Figure 3 . A comparison of performance (a) and (b), training time (c), and disk space usage (d) for different algorithms. The legends of (b) and (c) are the same as (a).
4.2 Model Applications
We compared the performance of the ANN and RF models against three human analysts using datasets 1, 2, and 3. The results shown in Figure 4 indicate that the ANN and RF models performed similarly to human analysts for all three datasets. Of course the ANN and RF models only used 0.5% of the average human processing time (Figure 4b). In some cases, the ANN and RF models identified useable data that were rejected by one of human analysts (see Figure 4e for an example). The direct outputs of the ANN and RF models are probability scores (range from 0 to 1), which are then converted into two categories using a default threshold of 0.5, accepted (larger than or equal to 0.5) or rejected (smaller than 0.5). The probability threshold can be adjusted for a stricter screening. Increasing the threshold can improve the performance as shown in Figure 4c and 4d. When the threshold is larger than 0.5, three categories can be assigned to a seismogram instead of two. For example, a signal can be rejected if its probability score is smaller than 0.4, accepted if the probability is larger than or equal to 0.6, or considered marginal if its probability is between 0.4 and 0.6. The marginal seismograms can be further inspected by human analysts. As expected, a higher threshold leads to a smaller number of nonmarginal (accepted or rejected) labels (Figure 4c and 4d) or in other words more waveforms for human analysts to inspect. Similar to human analysts, the ANN and RF models sometimes agree and other times disagree. For dataset 3, the ANN or RF models combined mislabeled 540 seismograms out of a total of 2000. Both methods incorrectly labeled a subset of 186 seismograms (9% of the total); the ANN model mislabeled an additional 207 seismograms (393 total, overall 80% correct); the RF model mislabeled another 147 seismograms (333 total, overall 83% correct).
Though not directly trained for the quality control of group velocity estimation, we tested the ANN model to determine whether it would reduce outliers in automated group velocity measurements. The ANN model performed reasonably well for dataset DC reducing the number of unrealistic group velocity values using the ANN-based quality control (Figure S11). The result is not perfect but the operational burden of inspecting the outlier observations is substantially reduced. Transfer learning (e.g., Chai et al., 2020) may further improve the performance of the ANN model for the quality control of group velocities.
5 Conclusions and Discussion
Using nearly 400,000 waveforms and corresponding quality labels, we applied and compared five ML algorithms (LR, SVM, KNN, RF, and ANN) intended to improve the efficiency of the quality control of surface-wave seismograms. Considering performance, processing speed, and storage requirements, the ANN achieved an accuracy of 0.92, an F1 score of 0.89, and an AUC of 0.97. The RF model follows the ANN closely with slightly lower performance and higher storage requirements, but faster processing times. We prefer the ANN and RF models over the other algorithms tested. The performances of both the ANN and RF model match human analysts for data they have never seen while also reducing the time invested in surface-wave quality control by 99.5%. We also show that quality labels from the ANN model helps reduce outliers in group velocity measurements, despite the training labels originally being generated for the purposes of signal cross-correlation analysis. The improved processing speed of the ANN model compared to human analysts and a demonstration of this method to independent surface-wave measurements shows that this technique can be used to reduce the burden of quality control screening for large volumes of seismic data.

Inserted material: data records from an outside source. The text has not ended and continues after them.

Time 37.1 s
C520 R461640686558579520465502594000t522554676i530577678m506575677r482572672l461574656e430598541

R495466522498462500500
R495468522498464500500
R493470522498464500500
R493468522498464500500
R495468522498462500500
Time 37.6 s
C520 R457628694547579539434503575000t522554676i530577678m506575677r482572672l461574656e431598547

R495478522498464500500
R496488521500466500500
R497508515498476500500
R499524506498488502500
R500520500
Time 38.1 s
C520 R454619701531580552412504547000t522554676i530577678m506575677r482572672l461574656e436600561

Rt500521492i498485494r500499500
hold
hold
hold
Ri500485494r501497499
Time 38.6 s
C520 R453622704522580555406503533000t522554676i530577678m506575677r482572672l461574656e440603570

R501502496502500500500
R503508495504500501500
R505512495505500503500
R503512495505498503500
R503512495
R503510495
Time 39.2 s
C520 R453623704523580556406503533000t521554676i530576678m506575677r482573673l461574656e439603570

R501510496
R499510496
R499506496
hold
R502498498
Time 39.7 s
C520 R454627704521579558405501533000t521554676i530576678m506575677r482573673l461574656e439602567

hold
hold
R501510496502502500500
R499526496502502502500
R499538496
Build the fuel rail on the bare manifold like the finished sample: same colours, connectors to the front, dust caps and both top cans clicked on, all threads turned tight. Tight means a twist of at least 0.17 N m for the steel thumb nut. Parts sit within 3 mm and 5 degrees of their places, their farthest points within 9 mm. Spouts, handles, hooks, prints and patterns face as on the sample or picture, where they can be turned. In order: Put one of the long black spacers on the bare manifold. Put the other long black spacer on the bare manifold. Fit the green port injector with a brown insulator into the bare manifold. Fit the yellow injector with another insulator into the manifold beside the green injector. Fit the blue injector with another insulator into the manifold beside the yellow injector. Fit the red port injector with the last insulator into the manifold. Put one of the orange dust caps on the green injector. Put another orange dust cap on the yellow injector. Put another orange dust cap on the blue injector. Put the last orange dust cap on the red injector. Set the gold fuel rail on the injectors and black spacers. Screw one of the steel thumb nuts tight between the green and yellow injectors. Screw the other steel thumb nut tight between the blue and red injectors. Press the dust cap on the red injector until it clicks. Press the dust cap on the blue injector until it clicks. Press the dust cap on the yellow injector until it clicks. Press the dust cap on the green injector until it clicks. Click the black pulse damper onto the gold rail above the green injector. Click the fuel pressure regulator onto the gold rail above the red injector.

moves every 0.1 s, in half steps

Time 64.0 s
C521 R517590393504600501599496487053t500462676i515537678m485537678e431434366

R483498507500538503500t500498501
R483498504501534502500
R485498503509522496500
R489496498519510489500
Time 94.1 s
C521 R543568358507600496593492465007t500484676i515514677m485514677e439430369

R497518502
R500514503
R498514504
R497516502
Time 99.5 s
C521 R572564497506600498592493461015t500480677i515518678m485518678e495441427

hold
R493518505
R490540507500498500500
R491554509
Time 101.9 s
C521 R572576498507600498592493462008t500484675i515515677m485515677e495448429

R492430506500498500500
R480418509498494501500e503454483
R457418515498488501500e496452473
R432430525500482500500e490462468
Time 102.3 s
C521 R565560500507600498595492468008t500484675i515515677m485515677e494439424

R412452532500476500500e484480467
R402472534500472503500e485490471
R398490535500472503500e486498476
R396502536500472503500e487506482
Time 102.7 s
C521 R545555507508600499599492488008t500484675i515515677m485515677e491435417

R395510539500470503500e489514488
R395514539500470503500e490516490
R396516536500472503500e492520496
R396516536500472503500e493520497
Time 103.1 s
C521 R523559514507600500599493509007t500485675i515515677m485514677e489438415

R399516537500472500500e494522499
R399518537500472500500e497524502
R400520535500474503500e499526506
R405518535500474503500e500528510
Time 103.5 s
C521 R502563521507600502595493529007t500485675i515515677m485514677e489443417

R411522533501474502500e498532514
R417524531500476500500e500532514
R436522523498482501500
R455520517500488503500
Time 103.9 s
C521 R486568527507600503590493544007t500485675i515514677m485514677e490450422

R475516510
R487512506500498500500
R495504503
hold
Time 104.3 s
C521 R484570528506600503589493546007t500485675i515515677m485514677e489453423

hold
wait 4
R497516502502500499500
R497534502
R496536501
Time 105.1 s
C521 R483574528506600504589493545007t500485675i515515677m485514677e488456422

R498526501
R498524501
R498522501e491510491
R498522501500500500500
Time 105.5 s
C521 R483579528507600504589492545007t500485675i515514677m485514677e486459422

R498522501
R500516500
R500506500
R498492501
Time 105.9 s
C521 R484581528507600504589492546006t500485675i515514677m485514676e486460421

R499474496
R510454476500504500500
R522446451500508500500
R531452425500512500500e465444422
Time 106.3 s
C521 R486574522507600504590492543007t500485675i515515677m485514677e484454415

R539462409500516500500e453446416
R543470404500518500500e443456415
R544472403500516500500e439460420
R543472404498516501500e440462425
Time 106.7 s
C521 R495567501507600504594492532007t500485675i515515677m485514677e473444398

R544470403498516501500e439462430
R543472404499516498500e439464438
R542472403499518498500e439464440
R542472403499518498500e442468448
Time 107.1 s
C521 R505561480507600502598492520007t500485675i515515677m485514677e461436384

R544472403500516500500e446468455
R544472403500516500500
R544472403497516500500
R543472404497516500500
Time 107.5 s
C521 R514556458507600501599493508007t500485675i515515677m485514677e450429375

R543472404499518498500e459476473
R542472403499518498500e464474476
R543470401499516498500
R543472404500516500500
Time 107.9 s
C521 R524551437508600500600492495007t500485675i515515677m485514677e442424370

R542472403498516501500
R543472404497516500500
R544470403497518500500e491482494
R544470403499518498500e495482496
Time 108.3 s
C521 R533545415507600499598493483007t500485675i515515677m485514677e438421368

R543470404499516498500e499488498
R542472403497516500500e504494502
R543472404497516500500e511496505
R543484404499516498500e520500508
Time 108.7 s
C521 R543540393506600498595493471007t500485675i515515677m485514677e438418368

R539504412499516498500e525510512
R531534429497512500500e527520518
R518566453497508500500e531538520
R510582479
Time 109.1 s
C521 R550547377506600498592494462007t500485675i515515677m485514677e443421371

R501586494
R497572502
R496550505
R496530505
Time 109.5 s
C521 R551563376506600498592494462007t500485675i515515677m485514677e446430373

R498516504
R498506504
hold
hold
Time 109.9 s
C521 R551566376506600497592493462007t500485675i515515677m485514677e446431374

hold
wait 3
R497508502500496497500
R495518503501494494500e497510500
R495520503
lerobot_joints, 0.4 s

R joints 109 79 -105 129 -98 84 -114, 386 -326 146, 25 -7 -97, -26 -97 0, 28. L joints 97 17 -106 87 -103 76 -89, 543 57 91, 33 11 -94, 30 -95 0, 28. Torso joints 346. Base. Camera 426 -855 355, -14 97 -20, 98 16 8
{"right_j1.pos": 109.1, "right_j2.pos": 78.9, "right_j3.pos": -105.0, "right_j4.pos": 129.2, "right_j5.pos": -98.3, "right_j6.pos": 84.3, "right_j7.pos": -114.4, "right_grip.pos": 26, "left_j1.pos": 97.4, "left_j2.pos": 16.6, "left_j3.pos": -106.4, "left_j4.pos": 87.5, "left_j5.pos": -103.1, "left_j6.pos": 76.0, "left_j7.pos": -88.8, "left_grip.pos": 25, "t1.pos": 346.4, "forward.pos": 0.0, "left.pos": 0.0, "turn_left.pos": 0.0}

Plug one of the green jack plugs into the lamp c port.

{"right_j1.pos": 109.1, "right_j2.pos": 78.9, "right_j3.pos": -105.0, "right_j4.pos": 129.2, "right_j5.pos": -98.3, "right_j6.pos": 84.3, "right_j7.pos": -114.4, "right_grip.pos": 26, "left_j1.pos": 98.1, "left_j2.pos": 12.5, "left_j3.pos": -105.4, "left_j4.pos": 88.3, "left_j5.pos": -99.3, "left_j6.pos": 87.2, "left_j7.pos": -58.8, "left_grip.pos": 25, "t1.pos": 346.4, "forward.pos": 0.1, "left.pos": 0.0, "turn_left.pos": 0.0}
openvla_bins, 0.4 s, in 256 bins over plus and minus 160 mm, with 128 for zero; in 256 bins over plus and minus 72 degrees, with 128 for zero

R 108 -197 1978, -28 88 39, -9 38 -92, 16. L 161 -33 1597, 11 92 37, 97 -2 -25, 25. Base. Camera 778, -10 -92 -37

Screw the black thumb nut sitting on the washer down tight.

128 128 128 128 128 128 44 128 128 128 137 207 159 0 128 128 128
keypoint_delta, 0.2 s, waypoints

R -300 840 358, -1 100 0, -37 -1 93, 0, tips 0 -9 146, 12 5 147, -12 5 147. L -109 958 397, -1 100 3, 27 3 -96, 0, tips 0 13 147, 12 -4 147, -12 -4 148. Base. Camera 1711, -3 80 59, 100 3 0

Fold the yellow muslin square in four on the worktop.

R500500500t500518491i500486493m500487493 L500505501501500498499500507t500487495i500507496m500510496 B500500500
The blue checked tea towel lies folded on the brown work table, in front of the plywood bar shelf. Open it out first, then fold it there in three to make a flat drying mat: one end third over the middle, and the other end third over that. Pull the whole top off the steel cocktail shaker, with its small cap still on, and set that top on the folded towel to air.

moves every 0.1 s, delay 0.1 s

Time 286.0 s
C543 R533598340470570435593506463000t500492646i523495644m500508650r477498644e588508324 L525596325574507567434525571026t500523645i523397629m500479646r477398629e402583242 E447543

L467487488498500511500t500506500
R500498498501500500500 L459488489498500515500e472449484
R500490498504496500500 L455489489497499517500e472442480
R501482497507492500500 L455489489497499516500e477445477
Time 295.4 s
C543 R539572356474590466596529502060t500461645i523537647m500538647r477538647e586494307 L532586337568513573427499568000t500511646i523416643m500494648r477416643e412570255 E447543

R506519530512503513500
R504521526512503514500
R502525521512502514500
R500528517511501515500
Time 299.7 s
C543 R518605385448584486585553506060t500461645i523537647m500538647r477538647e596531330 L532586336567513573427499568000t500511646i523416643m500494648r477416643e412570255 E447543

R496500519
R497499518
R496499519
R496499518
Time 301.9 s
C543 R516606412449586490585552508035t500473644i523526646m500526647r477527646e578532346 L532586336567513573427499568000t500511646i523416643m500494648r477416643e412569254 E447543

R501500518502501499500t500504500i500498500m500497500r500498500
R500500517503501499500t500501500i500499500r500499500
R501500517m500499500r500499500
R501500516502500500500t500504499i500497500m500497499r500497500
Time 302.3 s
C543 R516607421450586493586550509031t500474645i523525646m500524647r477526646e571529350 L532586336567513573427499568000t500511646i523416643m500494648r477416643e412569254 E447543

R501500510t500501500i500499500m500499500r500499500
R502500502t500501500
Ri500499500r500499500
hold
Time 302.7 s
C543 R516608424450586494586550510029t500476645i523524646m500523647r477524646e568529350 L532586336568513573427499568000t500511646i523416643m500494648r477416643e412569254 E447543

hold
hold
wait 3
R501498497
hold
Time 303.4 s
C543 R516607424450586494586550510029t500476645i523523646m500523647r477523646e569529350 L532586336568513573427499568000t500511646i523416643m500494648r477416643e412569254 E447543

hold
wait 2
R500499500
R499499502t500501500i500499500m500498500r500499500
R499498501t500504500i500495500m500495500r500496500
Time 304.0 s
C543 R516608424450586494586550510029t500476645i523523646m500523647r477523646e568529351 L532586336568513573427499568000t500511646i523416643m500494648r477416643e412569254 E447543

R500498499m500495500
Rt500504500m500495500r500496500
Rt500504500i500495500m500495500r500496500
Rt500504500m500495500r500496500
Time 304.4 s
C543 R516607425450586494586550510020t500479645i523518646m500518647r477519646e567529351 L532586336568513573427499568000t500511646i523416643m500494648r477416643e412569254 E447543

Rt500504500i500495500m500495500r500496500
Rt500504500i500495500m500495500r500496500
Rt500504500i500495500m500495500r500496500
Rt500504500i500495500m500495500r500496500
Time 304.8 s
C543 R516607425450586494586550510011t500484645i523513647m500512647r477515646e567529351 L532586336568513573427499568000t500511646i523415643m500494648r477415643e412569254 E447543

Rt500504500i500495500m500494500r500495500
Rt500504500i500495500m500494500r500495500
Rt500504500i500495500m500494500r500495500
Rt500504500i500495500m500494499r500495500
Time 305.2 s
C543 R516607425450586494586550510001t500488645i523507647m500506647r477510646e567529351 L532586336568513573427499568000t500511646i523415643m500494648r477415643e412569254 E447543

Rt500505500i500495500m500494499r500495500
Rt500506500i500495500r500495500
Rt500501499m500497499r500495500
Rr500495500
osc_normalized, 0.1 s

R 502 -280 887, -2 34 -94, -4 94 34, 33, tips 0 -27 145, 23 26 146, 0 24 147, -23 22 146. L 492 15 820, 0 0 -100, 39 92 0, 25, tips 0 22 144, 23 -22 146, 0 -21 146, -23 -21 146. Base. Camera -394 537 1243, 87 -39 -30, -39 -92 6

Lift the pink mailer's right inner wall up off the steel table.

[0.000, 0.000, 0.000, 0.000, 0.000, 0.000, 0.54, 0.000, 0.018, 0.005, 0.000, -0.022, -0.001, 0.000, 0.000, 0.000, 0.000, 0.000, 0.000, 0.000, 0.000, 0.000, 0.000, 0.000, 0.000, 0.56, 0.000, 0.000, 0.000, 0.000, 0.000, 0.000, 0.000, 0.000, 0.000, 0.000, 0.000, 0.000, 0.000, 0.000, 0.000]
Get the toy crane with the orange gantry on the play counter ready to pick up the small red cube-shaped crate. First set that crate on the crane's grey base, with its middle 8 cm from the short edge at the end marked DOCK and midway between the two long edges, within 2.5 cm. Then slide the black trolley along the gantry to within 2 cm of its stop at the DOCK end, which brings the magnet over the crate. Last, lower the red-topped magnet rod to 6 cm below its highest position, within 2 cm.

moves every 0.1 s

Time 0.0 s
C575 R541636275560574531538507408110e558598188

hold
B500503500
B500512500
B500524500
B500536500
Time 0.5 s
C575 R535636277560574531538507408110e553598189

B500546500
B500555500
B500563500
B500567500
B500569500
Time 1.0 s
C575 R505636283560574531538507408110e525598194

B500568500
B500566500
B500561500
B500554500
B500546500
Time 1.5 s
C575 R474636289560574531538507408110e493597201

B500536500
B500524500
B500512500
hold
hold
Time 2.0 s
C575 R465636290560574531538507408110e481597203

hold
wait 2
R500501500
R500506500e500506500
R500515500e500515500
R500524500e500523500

The trained ANN and RF models can be incorporated into an existing workflow that uses intermediate-period surface wave seismograms for earthquake and/or earth-structure studies. For fast-response applications, these two trained ML models can be applied automatically to identify good-quality data rapidly without human intervention. The execution speed of the two ML models can be easily increased with more computing resources. For more comprehensive studies, the trained models can be used to pre-screen a large amount of data and allow researchers to focus on a subset of data ranked by ML labels. The numeric quality scores from the RF and ANN ML models could also be used as initial quality weights in seismological analysis.